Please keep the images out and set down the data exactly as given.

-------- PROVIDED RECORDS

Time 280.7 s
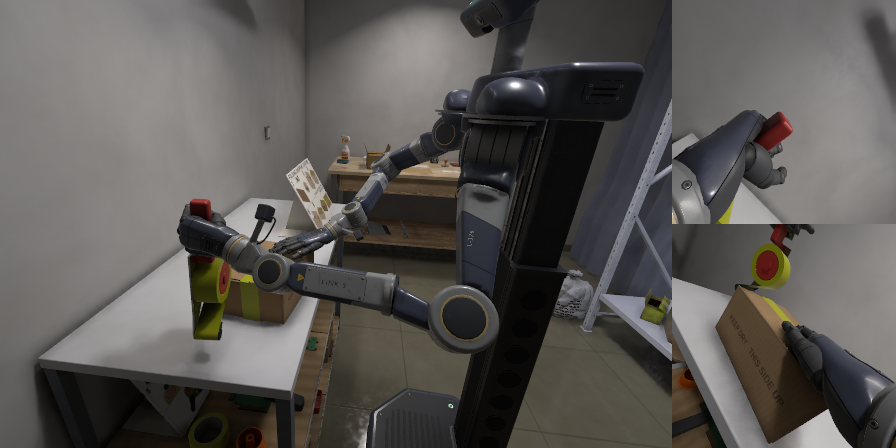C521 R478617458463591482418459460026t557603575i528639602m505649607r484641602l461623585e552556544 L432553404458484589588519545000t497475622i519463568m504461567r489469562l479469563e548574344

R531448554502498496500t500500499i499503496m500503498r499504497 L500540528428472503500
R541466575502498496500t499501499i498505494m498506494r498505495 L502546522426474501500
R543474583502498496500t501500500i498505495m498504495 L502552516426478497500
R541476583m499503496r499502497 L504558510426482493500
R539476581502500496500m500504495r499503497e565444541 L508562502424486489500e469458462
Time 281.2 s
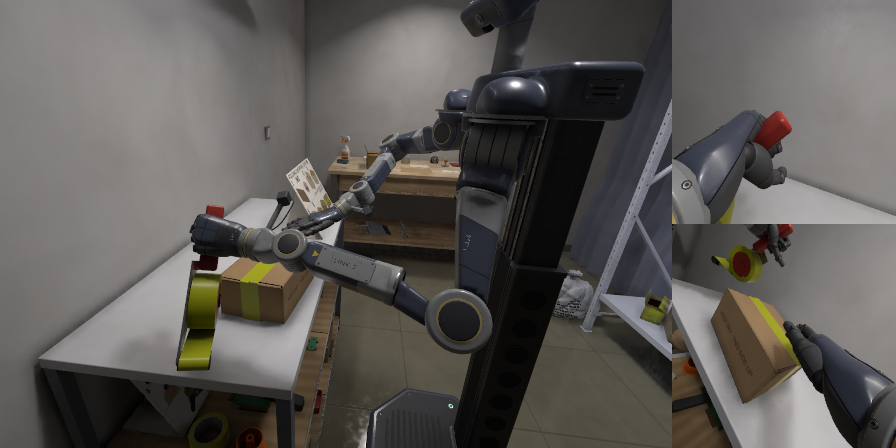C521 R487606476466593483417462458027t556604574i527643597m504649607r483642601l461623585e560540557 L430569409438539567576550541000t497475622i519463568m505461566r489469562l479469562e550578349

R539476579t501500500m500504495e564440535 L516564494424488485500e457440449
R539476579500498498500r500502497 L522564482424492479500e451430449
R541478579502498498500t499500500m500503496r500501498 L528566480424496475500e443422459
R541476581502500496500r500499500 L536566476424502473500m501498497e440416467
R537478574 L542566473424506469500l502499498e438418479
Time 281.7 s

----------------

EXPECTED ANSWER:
Time 280.7 s
C521 R478617458463591482418459460026t557603575i528639602m505649607r484641602l461623585e552556544 L432553404458484589588519545000t497475622i519463568m504461567r489469562l479469563e548574344

R531448554502498496500t500500499i499503496m500503498r499504497 L500540528428472503500
R541466575502498496500t499501499i498505494m498506494r498505495 L502546522426474501500
R543474583502498496500t501500500i498505495m498504495 L502552516426478497500
R541476583m499503496r499502497 L504558510426482493500
R539476581502500496500m500504495r499503497e565444541 L508562502424486489500e469458462
Time 281.2 s
C521 R487606476466593483417462458027t556604574i527643597m504649607r483642601l461623585e560540557 L430569409438539567576550541000t497475622i519463568m505461566r489469562l479469562e550578349

R539476579t501500500m500504495e564440535 L516564494424488485500e457440449
R539476579500498498500r500502497 L522564482424492479500e451430449
R541478579502498498500t499500500m500503496r500501498 L528566480424496475500e443422459
R541476581502500496500r500499500 L536566476424502473500m501498497e440416467
R537478574 L542566473424506469500l502499498e438418479
Time 281.7 s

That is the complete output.